Groundhog Envy

Where you live is without a doubt the biggest factor in what kind of game you hunt most often. After all, hunting far from home always involves the two things in shortest supply—time and money.

For Western varmint hunters like me, who have a good supply of ground squirrels (prairie dogs) available for shooting, groundhogs/woodchucks are an exotic species only slightly less desirable than an African lion. It all leads to what I call "groundhog envy."

In my opinion, spotting, stalking and making a successful long-distance shot on a wary groundhog is much more like hunting than shooting our local gophers is. In fact, around here no one uses the term, "gopher hunting," because it's just not accurate. We say, "gopher shooting." After all, the common technique is to grab a rifle and ammo, go sit on a hillside and shoot until the ammo runs out. Okay, I'll admit that has its upside as well because I enjoy chasing gophers, but calling it hunting is just too much of a stretch—it's shooting.

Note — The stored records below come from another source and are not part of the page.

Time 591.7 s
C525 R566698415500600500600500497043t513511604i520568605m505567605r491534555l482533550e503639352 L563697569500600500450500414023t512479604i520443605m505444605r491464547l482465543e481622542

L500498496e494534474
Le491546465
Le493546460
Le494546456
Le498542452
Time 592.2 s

I've done just enough hunting of large Eastern woodchucks to know I like it and would love to do more, but the nearest shootable populations are a week's drive away. I didn't even shoot my first groundhog until 2 years ago when attendance at an Eastern-based conference gave me the idea that if I stayed a few extra days, I could maybe arrange a groundhog hunt.

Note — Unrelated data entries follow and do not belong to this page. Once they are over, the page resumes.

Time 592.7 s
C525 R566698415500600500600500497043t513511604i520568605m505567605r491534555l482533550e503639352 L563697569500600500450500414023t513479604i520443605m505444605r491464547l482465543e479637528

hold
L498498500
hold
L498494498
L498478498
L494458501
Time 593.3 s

In my case, I contacted a similarly minded Eastern hunter who was willing to help me out. He went so far as to drive me around to some good locations where he has permission to hunt, lend me a rifle and make sure I had the right small game license. I was more than willing to return the favor with a Western varmint hunt, but he wasn't particularly interested. So, I filled his gas tank and made sure he was able to take his wife out for a nice dinner. It was incredibly generous on his part, but then that's the hunting community.

Here's my point for all this rambling: Cross-country hunts for small game can be done relatively cheaply without the need for expensive tags and truckloads of gear. There's no need to be envious of varmint hunting opportunities on the other side of the continent as long as hunting communities such this one exist. Hit the forums and get to know people … you just might find someone who has varmints or predators to hunt and still believes in the barter system.